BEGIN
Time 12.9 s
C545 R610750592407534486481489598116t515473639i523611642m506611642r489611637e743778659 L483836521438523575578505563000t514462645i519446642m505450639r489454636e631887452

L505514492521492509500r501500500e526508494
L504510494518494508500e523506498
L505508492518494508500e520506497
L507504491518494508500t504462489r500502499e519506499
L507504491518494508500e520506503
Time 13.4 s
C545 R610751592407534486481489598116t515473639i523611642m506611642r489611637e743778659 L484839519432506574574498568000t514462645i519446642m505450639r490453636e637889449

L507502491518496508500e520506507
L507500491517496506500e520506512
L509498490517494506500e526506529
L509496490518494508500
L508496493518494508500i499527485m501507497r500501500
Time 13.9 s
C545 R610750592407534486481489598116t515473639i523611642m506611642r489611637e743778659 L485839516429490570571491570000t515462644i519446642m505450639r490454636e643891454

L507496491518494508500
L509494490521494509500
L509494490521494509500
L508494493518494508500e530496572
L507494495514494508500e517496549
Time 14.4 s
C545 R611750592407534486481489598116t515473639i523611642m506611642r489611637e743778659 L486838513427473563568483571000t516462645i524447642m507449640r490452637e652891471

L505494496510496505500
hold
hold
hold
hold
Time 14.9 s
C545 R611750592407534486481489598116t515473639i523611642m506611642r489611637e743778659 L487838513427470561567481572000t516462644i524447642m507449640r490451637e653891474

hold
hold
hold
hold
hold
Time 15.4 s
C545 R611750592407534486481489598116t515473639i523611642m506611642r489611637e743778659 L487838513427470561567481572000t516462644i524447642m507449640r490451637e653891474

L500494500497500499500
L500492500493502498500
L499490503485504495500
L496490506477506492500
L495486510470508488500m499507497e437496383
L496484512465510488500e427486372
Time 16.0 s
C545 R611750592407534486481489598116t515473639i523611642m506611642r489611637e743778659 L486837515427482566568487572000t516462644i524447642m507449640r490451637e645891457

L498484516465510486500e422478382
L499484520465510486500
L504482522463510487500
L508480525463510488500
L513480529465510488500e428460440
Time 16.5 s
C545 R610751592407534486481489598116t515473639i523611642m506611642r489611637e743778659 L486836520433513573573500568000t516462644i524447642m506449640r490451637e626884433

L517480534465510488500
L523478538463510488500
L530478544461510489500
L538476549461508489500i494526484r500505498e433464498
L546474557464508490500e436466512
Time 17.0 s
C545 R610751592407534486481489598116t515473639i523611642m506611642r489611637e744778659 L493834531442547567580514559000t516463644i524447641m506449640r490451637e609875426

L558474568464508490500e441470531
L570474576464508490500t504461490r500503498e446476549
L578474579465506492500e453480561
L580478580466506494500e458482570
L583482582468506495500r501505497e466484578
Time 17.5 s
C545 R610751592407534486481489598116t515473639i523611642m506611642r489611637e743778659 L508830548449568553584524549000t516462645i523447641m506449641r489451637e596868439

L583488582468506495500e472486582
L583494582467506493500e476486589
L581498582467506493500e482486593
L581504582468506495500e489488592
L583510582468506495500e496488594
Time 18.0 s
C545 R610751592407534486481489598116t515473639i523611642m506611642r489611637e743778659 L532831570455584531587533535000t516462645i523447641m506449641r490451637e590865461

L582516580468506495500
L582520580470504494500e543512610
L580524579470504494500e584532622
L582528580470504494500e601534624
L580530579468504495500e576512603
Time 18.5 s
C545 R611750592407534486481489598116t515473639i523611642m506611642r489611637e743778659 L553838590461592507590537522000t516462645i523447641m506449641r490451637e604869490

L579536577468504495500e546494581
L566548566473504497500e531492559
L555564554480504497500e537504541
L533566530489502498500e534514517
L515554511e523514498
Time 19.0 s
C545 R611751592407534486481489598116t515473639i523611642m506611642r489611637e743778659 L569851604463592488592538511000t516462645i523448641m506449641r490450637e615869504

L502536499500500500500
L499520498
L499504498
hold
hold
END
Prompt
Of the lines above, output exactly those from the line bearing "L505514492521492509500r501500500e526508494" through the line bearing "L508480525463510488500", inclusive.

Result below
L505514492521492509500r501500500e526508494
L504510494518494508500e523506498
L505508492518494508500e520506497
L507504491518494508500t504462489r500502499e519506499
L507504491518494508500e520506503
Time 13.4 s
C545 R610751592407534486481489598116t515473639i523611642m506611642r489611637e743778659 L484839519432506574574498568000t514462645i519446642m505450639r490453636e637889449

L507502491518496508500e520506507
L507500491517496506500e520506512
L509498490517494506500e526506529
L509496490518494508500
L508496493518494508500i499527485m501507497r500501500
Time 13.9 s
C545 R610750592407534486481489598116t515473639i523611642m506611642r489611637e743778659 L485839516429490570571491570000t515462644i519446642m505450639r490454636e643891454

L507496491518494508500
L509494490521494509500
L509494490521494509500
L508494493518494508500e530496572
L507494495514494508500e517496549
Time 14.4 s
C545 R611750592407534486481489598116t515473639i523611642m506611642r489611637e743778659 L486838513427473563568483571000t516462645i524447642m507449640r490452637e652891471

L505494496510496505500
hold
hold
hold
hold
Time 14.9 s
C545 R611750592407534486481489598116t515473639i523611642m506611642r489611637e743778659 L487838513427470561567481572000t516462644i524447642m507449640r490451637e653891474

hold
hold
hold
hold
hold
Time 15.4 s
C545 R611750592407534486481489598116t515473639i523611642m506611642r489611637e743778659 L487838513427470561567481572000t516462644i524447642m507449640r490451637e653891474

L500494500497500499500
L500492500493502498500
L499490503485504495500
L496490506477506492500
L495486510470508488500m499507497e437496383
L496484512465510488500e427486372
Time 16.0 s
C545 R611750592407534486481489598116t515473639i523611642m506611642r489611637e743778659 L486837515427482566568487572000t516462644i524447642m507449640r490451637e645891457

L498484516465510486500e422478382
L499484520465510486500
L504482522463510487500
L508480525463510488500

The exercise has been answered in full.